Here is the societal problem: According to Marx, “an individual has to work a certain number of hours or days to produce enough to provide a living.” Marx assumed that capitalists would pay workers only enough to keep them alive. His argument matches that of economist David Ricard, (Adam Smith school of thought — Classical Economist) who stated in his “iron law of wages” thesis that people would make just enough to survive since there is always a surplus of workers who will work for less due to the desire to have work. Marx does not support this very conservative economic view, but admits that this is the proletarian plight; unless workers organize to change their social condition, others will always exploit them.

Karl Marx describes as ideological “any set of political illusions produced by the social experience of a class (i.e., a social group defined by its economic role; for example owners or workers).” For Marx a person’s membership in a particular class produced a picture of the world shaped by the experiences of that class. Thus, Marx states that: “it would be almost impossible for an individual class member to form an accurate conception of the world. Marx argued that the socialization process (i.e., the process by which people are shaped by the values of their group) is strongly shaped by one’s place in the class system of that society.” In essence, people of different classes are both directly and indirectly taught to think and behave in ways appropriate for that class. It is this point that historians, political scientists, and other social scientist have addressed the most in writing history from what we call a Marxist’s point of view.
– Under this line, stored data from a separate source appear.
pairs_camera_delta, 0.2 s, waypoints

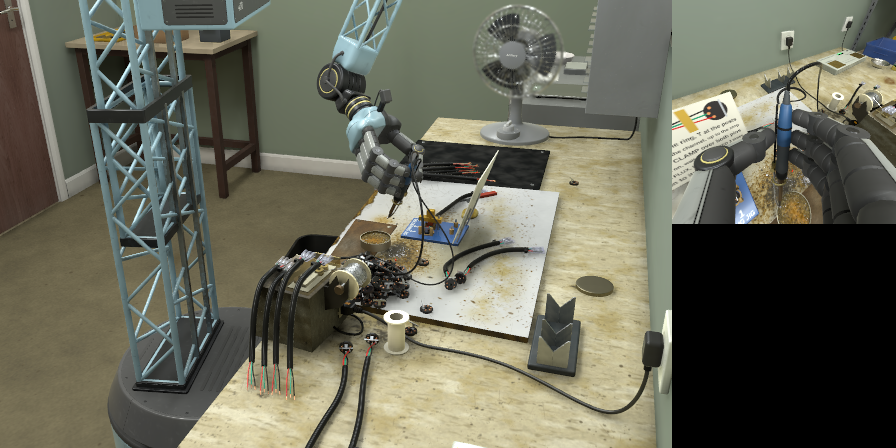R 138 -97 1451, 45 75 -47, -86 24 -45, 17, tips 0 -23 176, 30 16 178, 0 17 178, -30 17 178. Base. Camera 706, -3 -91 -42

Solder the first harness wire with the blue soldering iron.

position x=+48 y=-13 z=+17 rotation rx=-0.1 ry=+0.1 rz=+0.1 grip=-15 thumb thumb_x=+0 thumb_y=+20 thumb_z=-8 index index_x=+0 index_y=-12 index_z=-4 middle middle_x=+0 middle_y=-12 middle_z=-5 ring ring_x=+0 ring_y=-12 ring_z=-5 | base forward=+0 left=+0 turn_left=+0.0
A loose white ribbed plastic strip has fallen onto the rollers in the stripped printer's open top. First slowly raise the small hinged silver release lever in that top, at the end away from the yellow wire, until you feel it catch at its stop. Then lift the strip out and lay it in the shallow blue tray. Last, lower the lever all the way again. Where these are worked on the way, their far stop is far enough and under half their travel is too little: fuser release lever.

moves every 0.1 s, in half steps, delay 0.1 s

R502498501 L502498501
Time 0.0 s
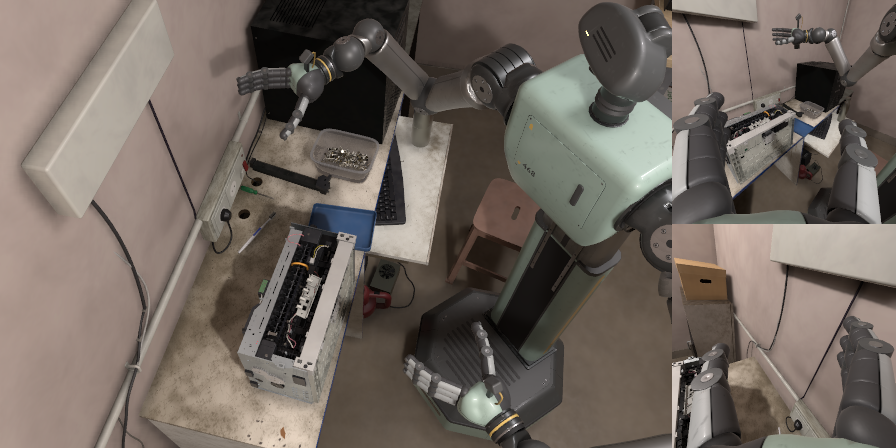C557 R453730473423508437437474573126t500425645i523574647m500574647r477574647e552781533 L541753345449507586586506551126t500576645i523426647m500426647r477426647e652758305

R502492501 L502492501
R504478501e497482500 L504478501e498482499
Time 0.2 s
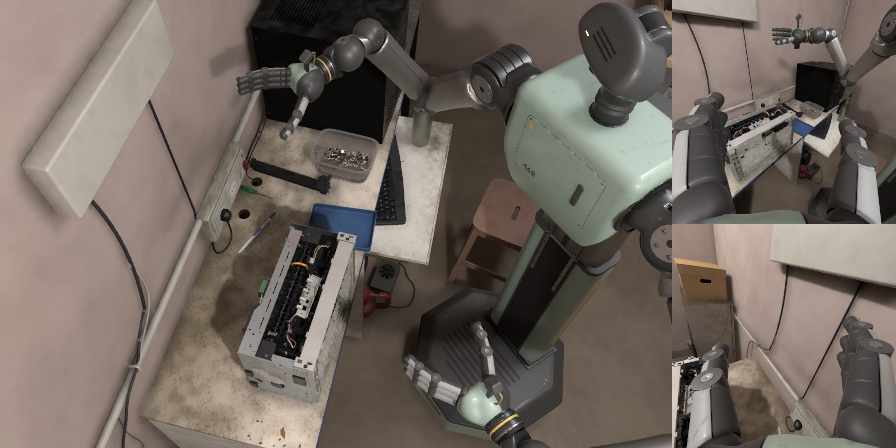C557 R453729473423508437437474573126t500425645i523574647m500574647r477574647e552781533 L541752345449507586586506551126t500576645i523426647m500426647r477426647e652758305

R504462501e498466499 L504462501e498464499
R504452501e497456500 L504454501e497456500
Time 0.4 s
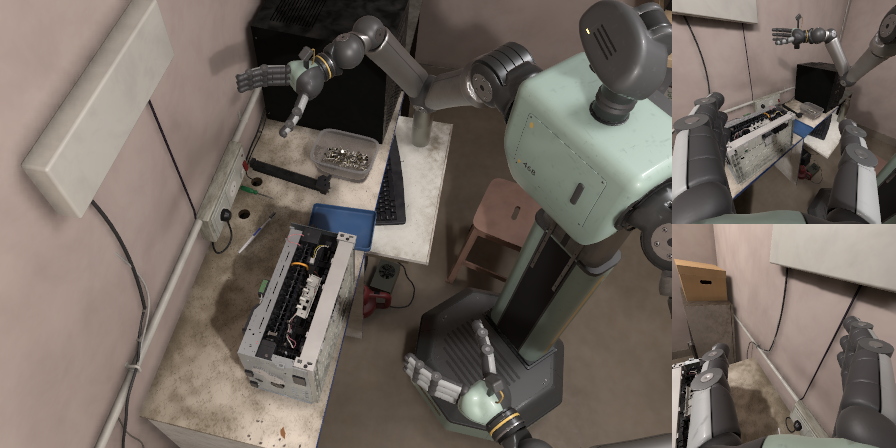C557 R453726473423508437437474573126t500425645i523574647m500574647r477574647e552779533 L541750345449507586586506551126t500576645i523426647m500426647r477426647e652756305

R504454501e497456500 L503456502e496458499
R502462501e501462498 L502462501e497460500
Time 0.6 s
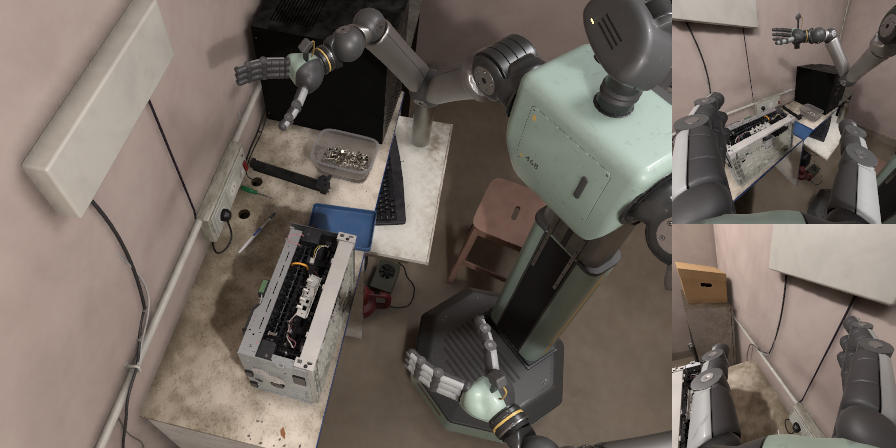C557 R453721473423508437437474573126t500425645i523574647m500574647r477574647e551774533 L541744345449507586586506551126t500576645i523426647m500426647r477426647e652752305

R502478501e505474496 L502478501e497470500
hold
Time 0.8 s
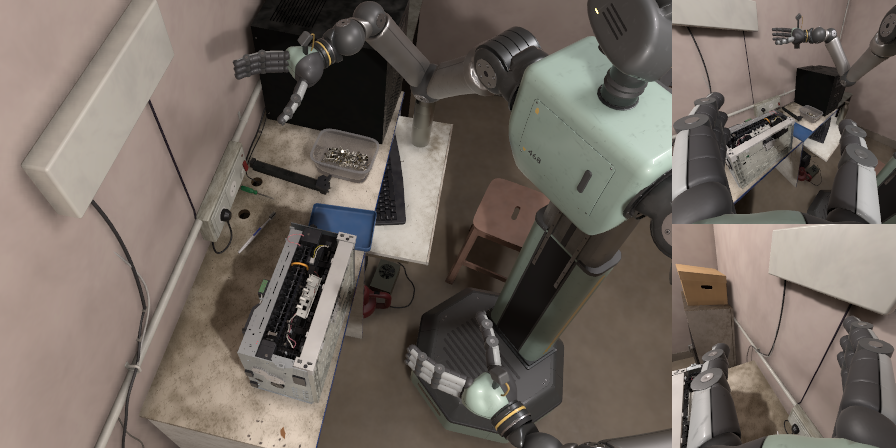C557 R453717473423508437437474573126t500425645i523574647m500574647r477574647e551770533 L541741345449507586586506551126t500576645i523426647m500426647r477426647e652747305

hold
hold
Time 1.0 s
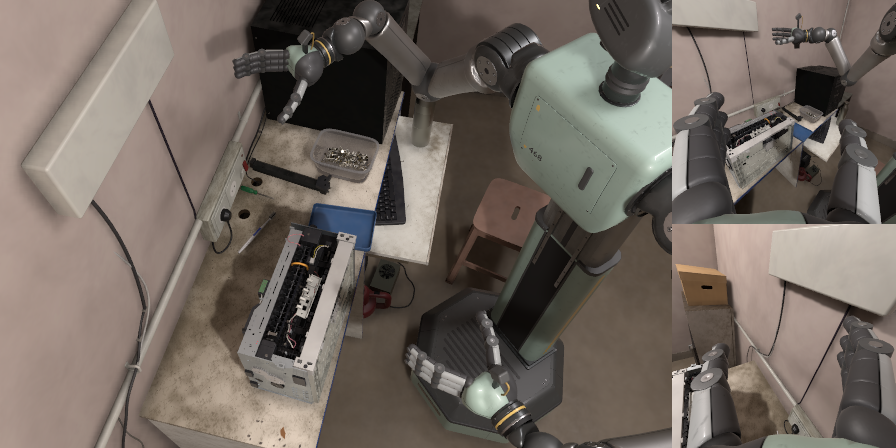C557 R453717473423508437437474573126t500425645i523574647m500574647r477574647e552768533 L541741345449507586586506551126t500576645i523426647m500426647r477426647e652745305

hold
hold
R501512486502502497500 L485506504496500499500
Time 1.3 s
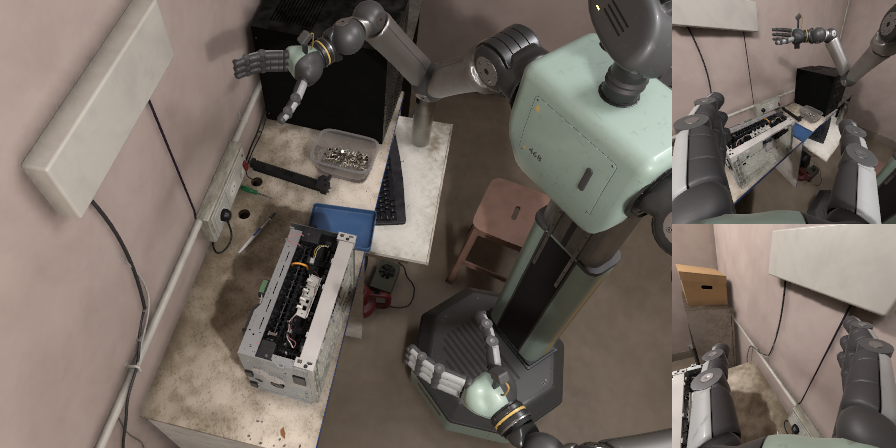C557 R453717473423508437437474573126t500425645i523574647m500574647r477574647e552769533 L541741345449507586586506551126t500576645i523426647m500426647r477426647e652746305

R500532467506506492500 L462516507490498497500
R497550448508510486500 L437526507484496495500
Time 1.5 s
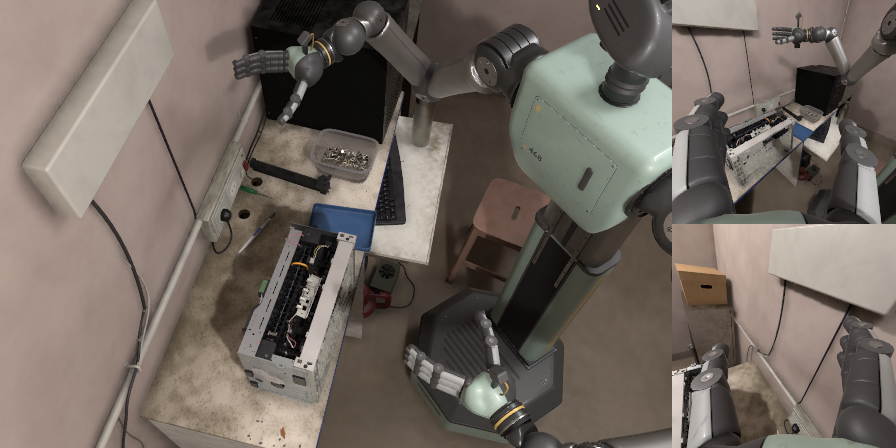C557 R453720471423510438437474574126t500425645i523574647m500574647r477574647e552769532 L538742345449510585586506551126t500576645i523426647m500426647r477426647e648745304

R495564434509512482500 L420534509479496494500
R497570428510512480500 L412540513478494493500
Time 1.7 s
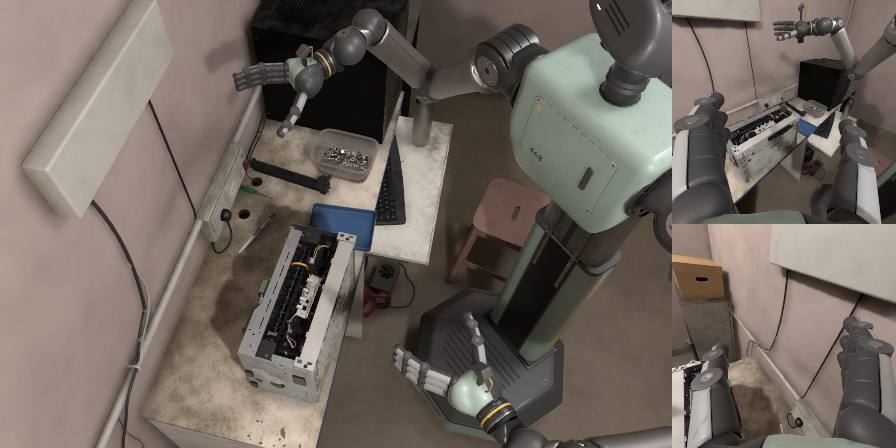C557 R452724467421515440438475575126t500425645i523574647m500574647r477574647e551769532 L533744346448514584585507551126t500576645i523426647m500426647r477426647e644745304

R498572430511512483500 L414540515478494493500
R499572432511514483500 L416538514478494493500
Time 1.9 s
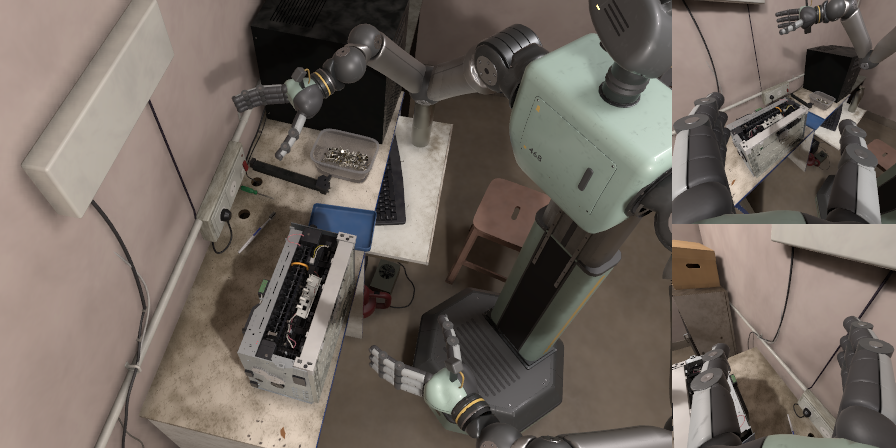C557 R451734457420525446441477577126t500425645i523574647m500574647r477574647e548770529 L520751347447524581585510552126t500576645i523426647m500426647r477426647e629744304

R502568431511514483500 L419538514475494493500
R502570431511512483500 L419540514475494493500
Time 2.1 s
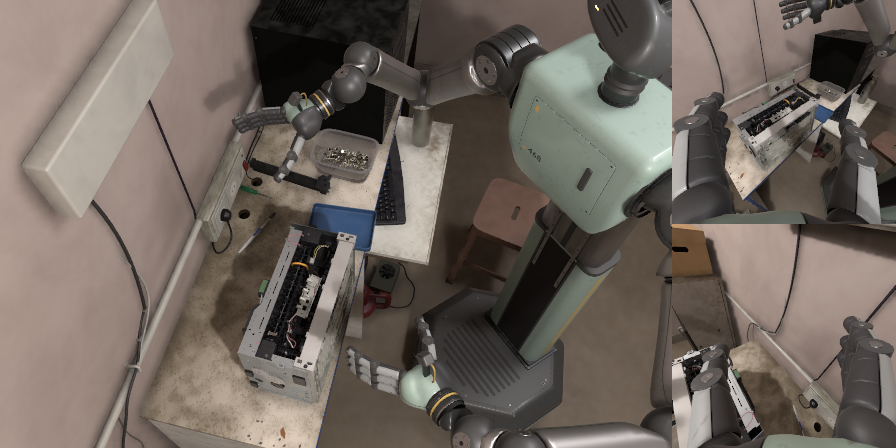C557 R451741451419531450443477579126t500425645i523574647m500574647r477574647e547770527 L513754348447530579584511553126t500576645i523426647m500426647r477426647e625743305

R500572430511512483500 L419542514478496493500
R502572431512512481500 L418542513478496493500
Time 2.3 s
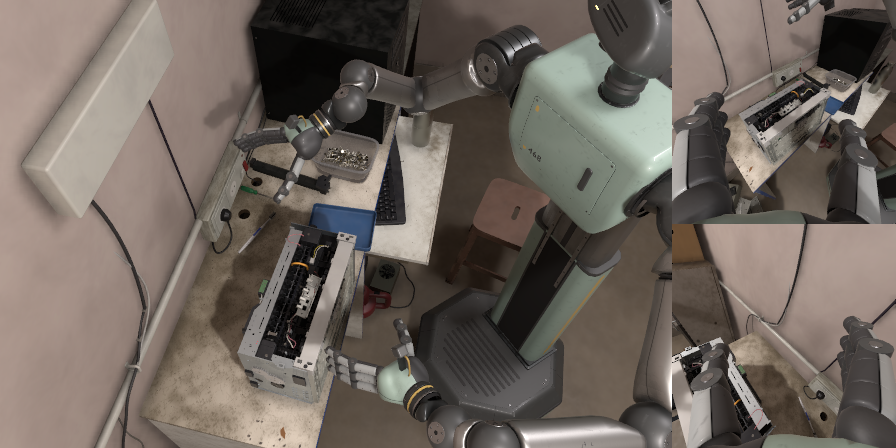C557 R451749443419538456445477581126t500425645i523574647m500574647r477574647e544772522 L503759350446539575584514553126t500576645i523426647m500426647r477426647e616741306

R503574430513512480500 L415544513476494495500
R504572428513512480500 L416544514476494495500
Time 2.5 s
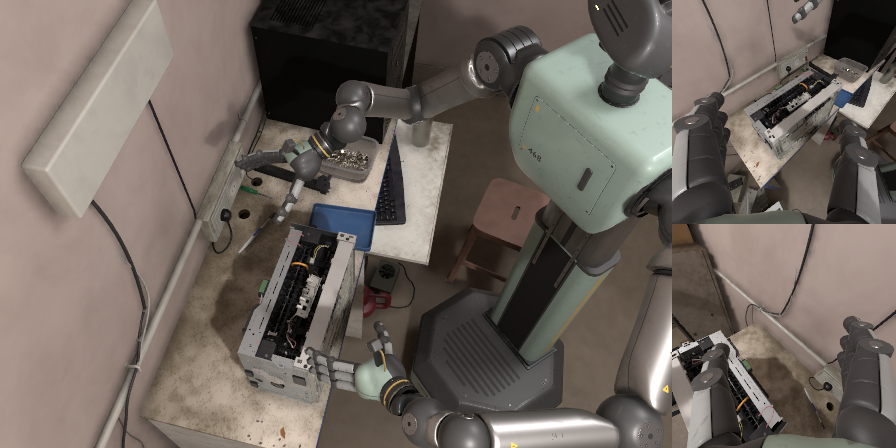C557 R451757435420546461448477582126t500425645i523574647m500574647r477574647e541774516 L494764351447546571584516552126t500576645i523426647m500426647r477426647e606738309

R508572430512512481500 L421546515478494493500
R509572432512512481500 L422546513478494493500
Those who “study” analytical history (watching the History Channel does not count nor dose reading Stephen Ambrose) are constantly teaching and writing about class conflict, the premise of classical Marxism.

It is May Day ‘08

I am going to celebrate this day with yet a 5th reading of Karl Marx’s Communist Manifesto. This might be the day American businesses stop exploiting the labor of Mexican Americans — legal or not. To me labor is labor, as long as you are not asking this student [here].

According to Democratic Socialist of America (DSA):

May, 1886: several hundred thousand American workers of the Knights of Labor, the American Federation of Labor, and socialist and anarchist groups all demonstrated for the Eight Hour Day. It was the center of a world-wide movement for shorter working hours. Even the song lyrics of the American movement, “Eight hours for work/eight hours for sleep/eight hours for what we will,” argued for a “natural” pace of life in tune with the seasons, rather than the long hours and miserable conditions imposed by the capitalists.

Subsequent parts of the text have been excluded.